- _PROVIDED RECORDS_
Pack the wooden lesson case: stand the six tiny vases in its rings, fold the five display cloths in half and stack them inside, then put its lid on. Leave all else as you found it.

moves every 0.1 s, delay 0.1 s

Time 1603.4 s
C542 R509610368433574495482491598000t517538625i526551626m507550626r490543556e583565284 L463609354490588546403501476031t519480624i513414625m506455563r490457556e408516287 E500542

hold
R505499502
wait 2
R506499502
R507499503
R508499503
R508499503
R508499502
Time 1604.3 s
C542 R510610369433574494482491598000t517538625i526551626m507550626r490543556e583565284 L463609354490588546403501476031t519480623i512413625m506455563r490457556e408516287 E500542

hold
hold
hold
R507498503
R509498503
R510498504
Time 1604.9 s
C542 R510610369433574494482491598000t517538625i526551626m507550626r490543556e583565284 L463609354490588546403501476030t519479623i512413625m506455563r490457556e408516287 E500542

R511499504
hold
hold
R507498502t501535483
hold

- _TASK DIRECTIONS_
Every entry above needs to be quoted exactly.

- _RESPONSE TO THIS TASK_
Pack the wooden lesson case: stand the six tiny vases in its rings, fold the five display cloths in half and stack them inside, then put its lid on. Leave all else as you found it.

moves every 0.1 s, delay 0.1 s

Time 1603.4 s
C542 R509610368433574495482491598000t517538625i526551626m507550626r490543556e583565284 L463609354490588546403501476031t519480624i513414625m506455563r490457556e408516287 E500542

hold
R505499502
wait 2
R506499502
R507499503
R508499503
R508499503
R508499502
Time 1604.3 s
C542 R510610369433574494482491598000t517538625i526551626m507550626r490543556e583565284 L463609354490588546403501476031t519480623i512413625m506455563r490457556e408516287 E500542

hold
hold
hold
R507498503
R509498503
R510498504
Time 1604.9 s
C542 R510610369433574494482491598000t517538625i526551626m507550626r490543556e583565284 L463609354490588546403501476030t519479623i512413625m506455563r490457556e408516287 E500542

R511499504
hold
hold
R507498502t501535483
hold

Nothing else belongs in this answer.